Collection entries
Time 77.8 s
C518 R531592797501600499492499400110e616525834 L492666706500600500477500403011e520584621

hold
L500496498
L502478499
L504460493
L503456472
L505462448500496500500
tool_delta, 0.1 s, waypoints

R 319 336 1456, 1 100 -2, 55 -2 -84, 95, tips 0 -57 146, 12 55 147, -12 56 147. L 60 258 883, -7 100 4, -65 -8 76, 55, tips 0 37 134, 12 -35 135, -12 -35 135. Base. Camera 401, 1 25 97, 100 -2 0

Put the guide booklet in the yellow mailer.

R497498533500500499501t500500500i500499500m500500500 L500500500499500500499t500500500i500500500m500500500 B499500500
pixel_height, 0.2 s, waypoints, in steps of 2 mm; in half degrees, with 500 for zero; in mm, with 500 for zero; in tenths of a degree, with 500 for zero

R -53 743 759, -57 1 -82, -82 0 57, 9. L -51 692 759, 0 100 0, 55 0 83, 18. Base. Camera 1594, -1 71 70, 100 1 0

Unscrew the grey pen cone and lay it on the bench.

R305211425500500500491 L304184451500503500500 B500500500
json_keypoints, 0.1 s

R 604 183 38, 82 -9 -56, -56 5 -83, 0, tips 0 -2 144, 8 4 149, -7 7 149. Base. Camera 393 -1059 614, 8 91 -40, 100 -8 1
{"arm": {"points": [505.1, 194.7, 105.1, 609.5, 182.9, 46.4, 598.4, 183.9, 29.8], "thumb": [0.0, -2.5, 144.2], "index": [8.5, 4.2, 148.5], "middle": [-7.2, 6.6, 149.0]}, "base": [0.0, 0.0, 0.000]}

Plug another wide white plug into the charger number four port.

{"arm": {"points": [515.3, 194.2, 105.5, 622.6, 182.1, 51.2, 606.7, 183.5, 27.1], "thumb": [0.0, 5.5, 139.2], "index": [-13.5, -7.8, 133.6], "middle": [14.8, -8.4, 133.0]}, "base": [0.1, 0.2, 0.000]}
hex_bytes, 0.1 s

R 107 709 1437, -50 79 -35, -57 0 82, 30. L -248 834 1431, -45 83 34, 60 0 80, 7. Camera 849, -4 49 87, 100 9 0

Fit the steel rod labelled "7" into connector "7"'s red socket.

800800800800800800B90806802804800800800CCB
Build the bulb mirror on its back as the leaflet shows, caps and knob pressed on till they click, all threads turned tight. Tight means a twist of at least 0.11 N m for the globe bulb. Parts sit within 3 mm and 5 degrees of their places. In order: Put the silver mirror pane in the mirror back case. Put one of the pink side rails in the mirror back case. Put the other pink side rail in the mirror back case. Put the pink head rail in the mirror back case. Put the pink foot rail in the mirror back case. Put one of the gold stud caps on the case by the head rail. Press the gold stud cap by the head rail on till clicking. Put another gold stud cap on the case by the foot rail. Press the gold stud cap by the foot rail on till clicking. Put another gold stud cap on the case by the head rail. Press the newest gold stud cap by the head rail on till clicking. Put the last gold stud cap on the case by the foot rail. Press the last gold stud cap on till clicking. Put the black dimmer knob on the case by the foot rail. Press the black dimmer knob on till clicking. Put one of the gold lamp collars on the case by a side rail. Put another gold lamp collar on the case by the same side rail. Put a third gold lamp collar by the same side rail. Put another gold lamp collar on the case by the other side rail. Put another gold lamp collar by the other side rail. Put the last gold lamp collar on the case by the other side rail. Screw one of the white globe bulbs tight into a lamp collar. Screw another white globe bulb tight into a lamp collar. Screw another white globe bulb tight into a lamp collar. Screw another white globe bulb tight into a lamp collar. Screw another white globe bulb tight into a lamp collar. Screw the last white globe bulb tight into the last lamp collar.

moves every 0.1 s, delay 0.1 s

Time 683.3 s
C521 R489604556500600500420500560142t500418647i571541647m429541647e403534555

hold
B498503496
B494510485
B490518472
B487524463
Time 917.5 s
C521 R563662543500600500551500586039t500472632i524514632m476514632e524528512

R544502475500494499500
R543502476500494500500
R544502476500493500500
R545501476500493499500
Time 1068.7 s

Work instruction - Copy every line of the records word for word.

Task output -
Time 77.8 s
C518 R531592797501600499492499400110e616525834 L492666706500600500477500403011e520584621

hold
L500496498
L502478499
L504460493
L503456472
L505462448500496500500
tool_delta, 0.1 s, waypoints

R 319 336 1456, 1 100 -2, 55 -2 -84, 95, tips 0 -57 146, 12 55 147, -12 56 147. L 60 258 883, -7 100 4, -65 -8 76, 55, tips 0 37 134, 12 -35 135, -12 -35 135. Base. Camera 401, 1 25 97, 100 -2 0

Put the guide booklet in the yellow mailer.

R497498533500500499501t500500500i500499500m500500500 L500500500499500500499t500500500i500500500m500500500 B499500500
pixel_height, 0.2 s, waypoints, in steps of 2 mm; in half degrees, with 500 for zero; in mm, with 500 for zero; in tenths of a degree, with 500 for zero

R -53 743 759, -57 1 -82, -82 0 57, 9. L -51 692 759, 0 100 0, 55 0 83, 18. Base. Camera 1594, -1 71 70, 100 1 0

Unscrew the grey pen cone and lay it on the bench.

R305211425500500500491 L304184451500503500500 B500500500
json_keypoints, 0.1 s

R 604 183 38, 82 -9 -56, -56 5 -83, 0, tips 0 -2 144, 8 4 149, -7 7 149. Base. Camera 393 -1059 614, 8 91 -40, 100 -8 1
{"arm": {"points": [505.1, 194.7, 105.1, 609.5, 182.9, 46.4, 598.4, 183.9, 29.8], "thumb": [0.0, -2.5, 144.2], "index": [8.5, 4.2, 148.5], "middle": [-7.2, 6.6, 149.0]}, "base": [0.0, 0.0, 0.000]}

Plug another wide white plug into the charger number four port.

{"arm": {"points": [515.3, 194.2, 105.5, 622.6, 182.1, 51.2, 606.7, 183.5, 27.1], "thumb": [0.0, 5.5, 139.2], "index": [-13.5, -7.8, 133.6], "middle": [14.8, -8.4, 133.0]}, "base": [0.1, 0.2, 0.000]}
hex_bytes, 0.1 s

R 107 709 1437, -50 79 -35, -57 0 82, 30. L -248 834 1431, -45 83 34, 60 0 80, 7. Camera 849, -4 49 87, 100 9 0

Fit the steel rod labelled "7" into connector "7"'s red socket.

800800800800800800B90806802804800800800CCB
Build the bulb mirror on its back as the leaflet shows, caps and knob pressed on till they click, all threads turned tight. Tight means a twist of at least 0.11 N m for the globe bulb. Parts sit within 3 mm and 5 degrees of their places. In order: Put the silver mirror pane in the mirror back case. Put one of the pink side rails in the mirror back case. Put the other pink side rail in the mirror back case. Put the pink head rail in the mirror back case. Put the pink foot rail in the mirror back case. Put one of the gold stud caps on the case by the head rail. Press the gold stud cap by the head rail on till clicking. Put another gold stud cap on the case by the foot rail. Press the gold stud cap by the foot rail on till clicking. Put another gold stud cap on the case by the head rail. Press the newest gold stud cap by the head rail on till clicking. Put the last gold stud cap on the case by the foot rail. Press the last gold stud cap on till clicking. Put the black dimmer knob on the case by the foot rail. Press the black dimmer knob on till clicking. Put one of the gold lamp collars on the case by a side rail. Put another gold lamp collar on the case by the same side rail. Put a third gold lamp collar by the same side rail. Put another gold lamp collar on the case by the other side rail. Put another gold lamp collar by the other side rail. Put the last gold lamp collar on the case by the other side rail. Screw one of the white globe bulbs tight into a lamp collar. Screw another white globe bulb tight into a lamp collar. Screw another white globe bulb tight into a lamp collar. Screw another white globe bulb tight into a lamp collar. Screw another white globe bulb tight into a lamp collar. Screw the last white globe bulb tight into the last lamp collar.

moves every 0.1 s, delay 0.1 s

Time 683.3 s
C521 R489604556500600500420500560142t500418647i571541647m429541647e403534555

hold
B498503496
B494510485
B490518472
B487524463
Time 917.5 s
C521 R563662543500600500551500586039t500472632i524514632m476514632e524528512

R544502475500494499500
R543502476500494500500
R544502476500493500500
R545501476500493499500
Time 1068.7 s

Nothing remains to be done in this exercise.